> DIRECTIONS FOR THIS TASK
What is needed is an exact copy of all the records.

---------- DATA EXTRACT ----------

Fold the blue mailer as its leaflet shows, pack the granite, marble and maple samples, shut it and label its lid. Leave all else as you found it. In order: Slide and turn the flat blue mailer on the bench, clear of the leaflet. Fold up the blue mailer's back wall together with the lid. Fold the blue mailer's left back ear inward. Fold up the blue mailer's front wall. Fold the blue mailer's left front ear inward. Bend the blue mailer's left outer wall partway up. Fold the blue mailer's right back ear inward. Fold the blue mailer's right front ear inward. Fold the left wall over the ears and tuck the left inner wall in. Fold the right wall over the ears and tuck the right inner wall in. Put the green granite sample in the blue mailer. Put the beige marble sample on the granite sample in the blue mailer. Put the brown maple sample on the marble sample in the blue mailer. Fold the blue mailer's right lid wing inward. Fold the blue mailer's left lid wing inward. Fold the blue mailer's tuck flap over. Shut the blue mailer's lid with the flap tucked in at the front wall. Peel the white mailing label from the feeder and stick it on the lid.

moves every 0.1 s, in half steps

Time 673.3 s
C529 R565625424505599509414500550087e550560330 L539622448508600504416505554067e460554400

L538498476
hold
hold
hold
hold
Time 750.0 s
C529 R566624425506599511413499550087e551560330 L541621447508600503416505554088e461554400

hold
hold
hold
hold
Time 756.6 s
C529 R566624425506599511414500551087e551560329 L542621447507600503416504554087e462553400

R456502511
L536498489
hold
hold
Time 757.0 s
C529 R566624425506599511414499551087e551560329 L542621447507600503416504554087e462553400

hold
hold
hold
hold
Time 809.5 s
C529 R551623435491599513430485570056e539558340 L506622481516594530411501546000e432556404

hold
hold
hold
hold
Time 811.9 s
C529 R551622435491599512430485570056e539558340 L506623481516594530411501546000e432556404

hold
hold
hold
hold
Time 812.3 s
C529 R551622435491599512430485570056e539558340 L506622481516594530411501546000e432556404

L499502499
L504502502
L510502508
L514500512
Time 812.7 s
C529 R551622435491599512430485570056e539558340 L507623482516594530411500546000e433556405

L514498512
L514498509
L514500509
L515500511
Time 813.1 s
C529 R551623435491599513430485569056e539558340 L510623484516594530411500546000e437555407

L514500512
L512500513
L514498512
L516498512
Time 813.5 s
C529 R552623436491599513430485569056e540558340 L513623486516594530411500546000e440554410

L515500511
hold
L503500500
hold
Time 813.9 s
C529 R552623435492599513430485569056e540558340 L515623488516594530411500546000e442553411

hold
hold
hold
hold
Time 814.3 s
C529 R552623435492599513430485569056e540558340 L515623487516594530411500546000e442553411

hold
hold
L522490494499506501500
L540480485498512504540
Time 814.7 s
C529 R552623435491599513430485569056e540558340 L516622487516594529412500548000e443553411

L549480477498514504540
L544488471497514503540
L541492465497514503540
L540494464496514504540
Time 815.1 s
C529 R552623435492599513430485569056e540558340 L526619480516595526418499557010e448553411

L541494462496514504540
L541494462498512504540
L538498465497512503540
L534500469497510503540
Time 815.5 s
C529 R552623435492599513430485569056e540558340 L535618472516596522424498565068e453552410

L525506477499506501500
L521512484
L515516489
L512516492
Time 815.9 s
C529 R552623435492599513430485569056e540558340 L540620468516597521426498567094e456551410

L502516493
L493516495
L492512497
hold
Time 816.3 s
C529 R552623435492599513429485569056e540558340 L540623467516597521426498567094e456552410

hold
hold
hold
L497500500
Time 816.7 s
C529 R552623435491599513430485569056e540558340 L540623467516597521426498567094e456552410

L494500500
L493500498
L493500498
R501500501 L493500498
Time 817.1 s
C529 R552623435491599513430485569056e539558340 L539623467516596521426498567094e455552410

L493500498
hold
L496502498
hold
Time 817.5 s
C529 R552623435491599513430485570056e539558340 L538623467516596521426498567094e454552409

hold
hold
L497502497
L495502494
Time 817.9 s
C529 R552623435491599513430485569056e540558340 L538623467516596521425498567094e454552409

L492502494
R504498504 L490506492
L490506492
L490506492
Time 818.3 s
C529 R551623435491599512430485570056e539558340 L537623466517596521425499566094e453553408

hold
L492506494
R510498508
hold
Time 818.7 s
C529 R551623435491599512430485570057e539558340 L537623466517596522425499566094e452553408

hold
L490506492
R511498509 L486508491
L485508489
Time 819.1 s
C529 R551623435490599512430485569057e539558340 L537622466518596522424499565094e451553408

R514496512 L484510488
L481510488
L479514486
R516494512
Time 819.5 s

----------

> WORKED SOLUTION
Fold the blue mailer as its leaflet shows, pack the granite, marble and maple samples, shut it and label its lid. Leave all else as you found it. In order: Slide and turn the flat blue mailer on the bench, clear of the leaflet. Fold up the blue mailer's back wall together with the lid. Fold the blue mailer's left back ear inward. Fold up the blue mailer's front wall. Fold the blue mailer's left front ear inward. Bend the blue mailer's left outer wall partway up. Fold the blue mailer's right back ear inward. Fold the blue mailer's right front ear inward. Fold the left wall over the ears and tuck the left inner wall in. Fold the right wall over the ears and tuck the right inner wall in. Put the green granite sample in the blue mailer. Put the beige marble sample on the granite sample in the blue mailer. Put the brown maple sample on the marble sample in the blue mailer. Fold the blue mailer's right lid wing inward. Fold the blue mailer's left lid wing inward. Fold the blue mailer's tuck flap over. Shut the blue mailer's lid with the flap tucked in at the front wall. Peel the white mailing label from the feeder and stick it on the lid.

moves every 0.1 s, in half steps

Time 673.3 s
C529 R565625424505599509414500550087e550560330 L539622448508600504416505554067e460554400

L538498476
hold
hold
hold
hold
Time 750.0 s
C529 R566624425506599511413499550087e551560330 L541621447508600503416505554088e461554400

hold
hold
hold
hold
Time 756.6 s
C529 R566624425506599511414500551087e551560329 L542621447507600503416504554087e462553400

R456502511
L536498489
hold
hold
Time 757.0 s
C529 R566624425506599511414499551087e551560329 L542621447507600503416504554087e462553400

hold
hold
hold
hold
Time 809.5 s
C529 R551623435491599513430485570056e539558340 L506622481516594530411501546000e432556404

hold
hold
hold
hold
Time 811.9 s
C529 R551622435491599512430485570056e539558340 L506623481516594530411501546000e432556404

hold
hold
hold
hold
Time 812.3 s
C529 R551622435491599512430485570056e539558340 L506622481516594530411501546000e432556404

L499502499
L504502502
L510502508
L514500512
Time 812.7 s
C529 R551622435491599512430485570056e539558340 L507623482516594530411500546000e433556405

L514498512
L514498509
L514500509
L515500511
Time 813.1 s
C529 R551623435491599513430485569056e539558340 L510623484516594530411500546000e437555407

L514500512
L512500513
L514498512
L516498512
Time 813.5 s
C529 R552623436491599513430485569056e540558340 L513623486516594530411500546000e440554410

L515500511
hold
L503500500
hold
Time 813.9 s
C529 R552623435492599513430485569056e540558340 L515623488516594530411500546000e442553411

hold
hold
hold
hold
Time 814.3 s
C529 R552623435492599513430485569056e540558340 L515623487516594530411500546000e442553411

hold
hold
L522490494499506501500
L540480485498512504540
Time 814.7 s
C529 R552623435491599513430485569056e540558340 L516622487516594529412500548000e443553411

L549480477498514504540
L544488471497514503540
L541492465497514503540
L540494464496514504540
Time 815.1 s
C529 R552623435492599513430485569056e540558340 L526619480516595526418499557010e448553411

L541494462496514504540
L541494462498512504540
L538498465497512503540
L534500469497510503540
Time 815.5 s
C529 R552623435492599513430485569056e540558340 L535618472516596522424498565068e453552410

L525506477499506501500
L521512484
L515516489
L512516492
Time 815.9 s
C529 R552623435492599513430485569056e540558340 L540620468516597521426498567094e456551410

L502516493
L493516495
L492512497
hold
Time 816.3 s
C529 R552623435492599513429485569056e540558340 L540623467516597521426498567094e456552410

hold
hold
hold
L497500500
Time 816.7 s
C529 R552623435491599513430485569056e540558340 L540623467516597521426498567094e456552410

L494500500
L493500498
L493500498
R501500501 L493500498
Time 817.1 s
C529 R552623435491599513430485569056e539558340 L539623467516596521426498567094e455552410

L493500498
hold
L496502498
hold
Time 817.5 s
C529 R552623435491599513430485570056e539558340 L538623467516596521426498567094e454552409

hold
hold
L497502497
L495502494
Time 817.9 s
C529 R552623435491599513430485569056e540558340 L538623467516596521425498567094e454552409

L492502494
R504498504 L490506492
L490506492
L490506492
Time 818.3 s
C529 R551623435491599512430485570056e539558340 L537623466517596521425499566094e453553408

hold
L492506494
R510498508
hold
Time 818.7 s
C529 R551623435491599512430485570057e539558340 L537623466517596522425499566094e452553408

hold
L490506492
R511498509 L486508491
L485508489
Time 819.1 s
C529 R551623435490599512430485569057e539558340 L537622466518596522424499565094e451553408

R514496512 L484510488
L481510488
L479514486
R516494512
Time 819.5 s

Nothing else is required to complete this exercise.